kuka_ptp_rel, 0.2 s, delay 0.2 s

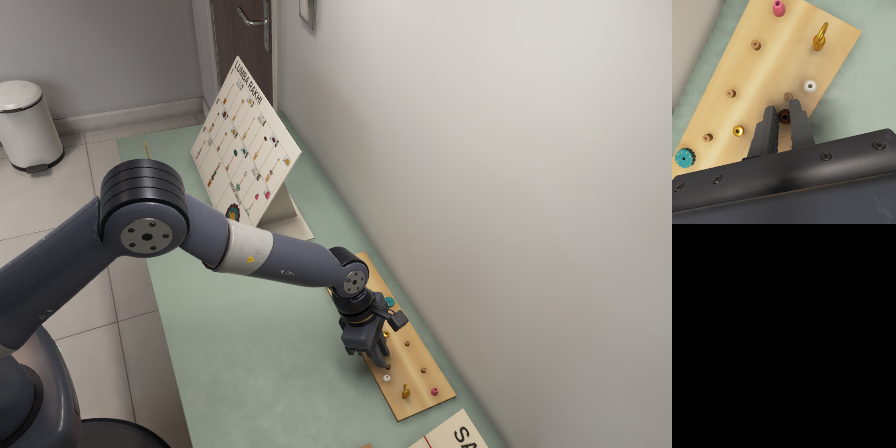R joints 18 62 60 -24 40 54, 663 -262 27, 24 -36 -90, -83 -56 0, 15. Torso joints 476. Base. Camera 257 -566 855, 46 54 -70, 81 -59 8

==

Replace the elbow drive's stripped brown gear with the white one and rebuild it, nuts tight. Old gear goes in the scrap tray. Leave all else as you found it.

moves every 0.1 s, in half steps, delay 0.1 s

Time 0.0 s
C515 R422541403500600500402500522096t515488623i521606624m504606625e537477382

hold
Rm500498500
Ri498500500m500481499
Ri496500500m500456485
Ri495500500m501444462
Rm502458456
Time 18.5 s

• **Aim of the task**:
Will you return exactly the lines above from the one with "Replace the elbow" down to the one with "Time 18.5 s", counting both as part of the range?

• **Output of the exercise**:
Replace the elbow drive's stripped brown gear with the white one and rebuild it, nuts tight. Old gear goes in the scrap tray. Leave all else as you found it.

moves every 0.1 s, in half steps, delay 0.1 s

Time 0.0 s
C515 R422541403500600500402500522096t515488623i521606624m504606625e537477382

hold
Rm500498500
Ri498500500m500481499
Ri496500500m500456485
Ri495500500m501444462
Rm502458456
Time 18.5 s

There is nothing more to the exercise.